Durante vistoria, na tarde da última quinta-feira (27), no Hospital da Mulher, que presta atendimento exclusivo a casos de Covid-19, em São Luís, o defensor público Cosmo Sobral, titular do Núcleo de Defesa da Saúde, e a promotora de Justiça Elisabeth Albuquerque, da 3ª Promotoria de Justiça de Defesa da Saúde de São Luís, constataram a existência de 15 leitos de enfermaria inativos, por falta de recursos humanos, de um total de 30. A unidade conta, ainda, com 10 leitos de UTI, todos ocupados, e 10 leitos de semi-UTI, sendo quatro vagos.

A informação consta no relatório elaborado pelos representantes das duas instituições para respaldar uma serie de medidas que estão sendo deflagradas com o objetivo de conter um possível colapso na rede de saúde da Grande São Luís, ocasionada pelo aumento do numero de internações relacionadas à Covid-19.Até a noite de quarta-feira (26), só havia 8 leitos de UTI disponíveis para pacientes de Covid-19 na Grande São Luís. Conforme levantamento, o governo do Estado dispõe de  269 vagas exclusivas de UTI e outros 532 leitos clínicos para tratamento do coronavírus.

“Essa situação nos preocupa enquanto órgão de fiscalização especialmente porque nós vemos um quadro prévio de saturação do sistema de saúde. Esses leitos de unidades de enfermaria, UTI ou clínicos não podem ficar inativos por falta de recursos humanos. Entendemos que é necessária, então, uma articulação entre o SUS, o Município e o Estado para viabilizar a contratação de profissionais para que esses leitos sejam colocados em atividade”, argumentou Sobral.

Ainda conforme o documento, o defensor e a promotora, com base em relato passado por equipe técnica da Secretaria de Estado da Saúde (SES), o Hospital da Mulher, de gestão do Município de São Luís, não utiliza critérios transparentes para justificar a ocupação de leitos por pacientes do coronavírus na unidade. “Outro aspecto importante nessa visita é a questão da transparência quanto ao ingresso/admissão dos pacientes nessas unidades, nesses leitos.
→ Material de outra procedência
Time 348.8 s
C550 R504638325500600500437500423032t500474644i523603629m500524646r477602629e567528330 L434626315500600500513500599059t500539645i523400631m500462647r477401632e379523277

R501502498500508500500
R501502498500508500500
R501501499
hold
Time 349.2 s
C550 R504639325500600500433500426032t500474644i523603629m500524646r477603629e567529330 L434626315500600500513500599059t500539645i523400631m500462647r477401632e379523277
Parece-me que é necessária uma articulação entre os órgãos de controle para que esse sistema de admissão, de entrada do paciente, seja mais claro e baseado em critérios técnicos e de forma transparente, inclusive com publicação da lista de ocupação desses leitos diariamente nas redes sociais”, asseverou o defensor público.
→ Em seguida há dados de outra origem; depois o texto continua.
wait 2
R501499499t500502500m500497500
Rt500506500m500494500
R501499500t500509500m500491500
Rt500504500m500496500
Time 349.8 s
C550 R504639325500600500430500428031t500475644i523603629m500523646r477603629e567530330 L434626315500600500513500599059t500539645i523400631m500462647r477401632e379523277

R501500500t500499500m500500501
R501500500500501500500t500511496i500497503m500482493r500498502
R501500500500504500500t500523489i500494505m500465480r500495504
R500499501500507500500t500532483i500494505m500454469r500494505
A segunda vistoria foi no HUUFMA, onde Cosmo Sobral e Elisabeth Albuquerque foram recebidos pela coordenação. O Hospital é gerido pela Empresa Brasileira de Serviços Hospitalares (EBSEH). A equipe técnica que atua na regulação da Secretaria de Estado da Saúde fez a verificação dos leitos para identificar quais, efetivamente, estão destinados ao atendimento de casos de Covid-19. No momento da vistoria, havia 15 leitos de enfermaria para Covid, com ocupação de 46%, e outros 20 leitos de UTI, com ocupação de 90%.

“A visita ao Hospital Universitária, por sua vez, foi tranquila. Verificamos que tem leitos de enfermaria e 20 leitos de UTI, sendo que o serviço prestado por aquela unidade de saúde é de alta qualidade e de altíssima complexidade no campo da saúde. Não temos nenhuma reclamação no que toca à gestão do Hospital Universitário. Pelo contrário, só temos elogios, tanto da parte da Defensoria, quanto do Ministério Público”, finalizou. O grupo interinstitucional fiscalizará outras unidades hospitalares da grande ilha, como o Carlos Macieira e o HCI.
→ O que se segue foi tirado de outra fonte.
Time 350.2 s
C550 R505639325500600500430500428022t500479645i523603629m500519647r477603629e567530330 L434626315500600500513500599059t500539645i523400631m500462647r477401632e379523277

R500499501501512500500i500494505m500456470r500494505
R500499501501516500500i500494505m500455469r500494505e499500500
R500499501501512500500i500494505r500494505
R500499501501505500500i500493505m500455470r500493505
“Estivemos com a Defensoria Pública do Estado no Hospital da Mulher e no Hospital Universitário para verificar a disponibilidade de leitos de UTI e leitos clínicos e constatamos que ambos estão com a taxa de ocupação altíssima, beirando o colapso. A demanda é muito alta. Os dois atendem pacientes de toda a zona metropolitana. No Hospital da Mulher, encontramos 15 leitos inativos”, destacou a promotora de justiça Elisabeth Albuquerque.

DISPONIBILIZAÇÃO

Após a vistoria do MPMA e DPE, o prefeito Eduardo Braide, anunciou, na manhã desta sexta-feira, 28, a disponibilização de 10 leitos de UTI no Hospital da Mulher para tratamento de Covid-19.